Ozone DataNode Health
This is a Ozone service-level health test that checks that enough of the Ozone DataNodes in the cluster are healthy. The test returns "Concerning" health if the number of healthy Ozone DataNodes falls below a warning threshold, expressed as a percentage of the total number of Ozone DataNodes. The test returns "Bad" health if the number of healthy and "Concerning" Ozone DataNodes falls below a critical threshold, expressed as a percentage of the total number of Ozone DataNodes. For example, if this test is configured with a warning threshold of 95% and a critical threshold of 90% for a cluster of 100 Ozone DataNodes, this test would return "Good" health if 95 or more Ozone DataNodes have good health. This test would return "Concerning" health if at least 90 Ozone DataNodes have either "Good" or "Concerning" health. If more than 10 Ozone DataNodes have bad health, this test would return "Bad" health. A failure of this health test indicates unhealthy Ozone DataNodes. Check the status of the individual Ozone DataNodes for more information. This test can be configured using the Ozone Ozone service-wide monitoring setting.

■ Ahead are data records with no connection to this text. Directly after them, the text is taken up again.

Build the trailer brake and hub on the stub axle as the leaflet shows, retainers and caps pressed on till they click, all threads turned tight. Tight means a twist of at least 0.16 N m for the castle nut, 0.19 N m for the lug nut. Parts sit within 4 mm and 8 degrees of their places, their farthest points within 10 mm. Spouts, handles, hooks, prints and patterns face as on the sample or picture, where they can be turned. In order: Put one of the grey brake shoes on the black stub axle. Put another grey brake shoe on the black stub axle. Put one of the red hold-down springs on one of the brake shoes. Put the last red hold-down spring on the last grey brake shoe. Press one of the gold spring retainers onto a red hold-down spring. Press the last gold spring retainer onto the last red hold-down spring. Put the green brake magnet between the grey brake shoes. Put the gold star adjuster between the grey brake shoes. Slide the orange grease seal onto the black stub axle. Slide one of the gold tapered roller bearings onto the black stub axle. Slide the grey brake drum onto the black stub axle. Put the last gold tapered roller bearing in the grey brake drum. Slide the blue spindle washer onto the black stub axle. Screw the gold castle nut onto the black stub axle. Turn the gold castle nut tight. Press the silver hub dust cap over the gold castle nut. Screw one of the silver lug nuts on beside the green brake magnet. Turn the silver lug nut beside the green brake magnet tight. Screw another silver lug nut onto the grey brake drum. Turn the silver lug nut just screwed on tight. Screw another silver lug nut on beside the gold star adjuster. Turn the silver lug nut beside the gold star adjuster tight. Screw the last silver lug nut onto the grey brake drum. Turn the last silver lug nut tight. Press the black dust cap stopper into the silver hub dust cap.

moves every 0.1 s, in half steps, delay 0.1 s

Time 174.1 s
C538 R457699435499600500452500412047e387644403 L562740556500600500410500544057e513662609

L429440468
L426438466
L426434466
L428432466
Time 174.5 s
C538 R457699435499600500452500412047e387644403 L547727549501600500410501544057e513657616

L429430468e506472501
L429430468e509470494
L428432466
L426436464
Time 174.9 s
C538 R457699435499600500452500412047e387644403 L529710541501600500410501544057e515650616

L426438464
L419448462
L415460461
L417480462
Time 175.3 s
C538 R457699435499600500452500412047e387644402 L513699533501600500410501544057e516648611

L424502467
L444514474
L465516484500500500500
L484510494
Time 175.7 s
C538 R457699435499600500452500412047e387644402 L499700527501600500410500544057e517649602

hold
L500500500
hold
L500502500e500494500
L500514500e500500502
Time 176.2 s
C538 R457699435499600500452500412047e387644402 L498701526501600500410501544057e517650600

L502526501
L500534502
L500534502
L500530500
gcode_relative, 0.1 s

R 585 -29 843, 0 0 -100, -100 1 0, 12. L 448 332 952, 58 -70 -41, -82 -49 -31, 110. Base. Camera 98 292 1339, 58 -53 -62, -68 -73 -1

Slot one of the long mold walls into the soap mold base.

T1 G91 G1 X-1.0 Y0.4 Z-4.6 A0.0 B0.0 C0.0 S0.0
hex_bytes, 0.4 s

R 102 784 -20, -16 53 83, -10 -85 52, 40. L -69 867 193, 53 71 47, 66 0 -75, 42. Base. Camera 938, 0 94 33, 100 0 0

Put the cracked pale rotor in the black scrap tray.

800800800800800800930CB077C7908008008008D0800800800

Short Name: Ozone DataNode Health
Healthy Ozone DataNode Monitoring Thresholds
- Description
- The health test thresholds of the overall Ozone DataNode health. The check returns "Concerning" health if the percentage of "Healthy" Ozone DataNodes falls below the warning threshold. The check is unhealthy if the total percentage of "Healthy" and "Concerning" Ozone DataNodes falls below the critical threshold.
- Template Name
- OZONE_OZONE_DATANODE_healthy_thresholds
- Default Value
- critical:90.0, warning:99.0
- Unit(s)
- PERCENT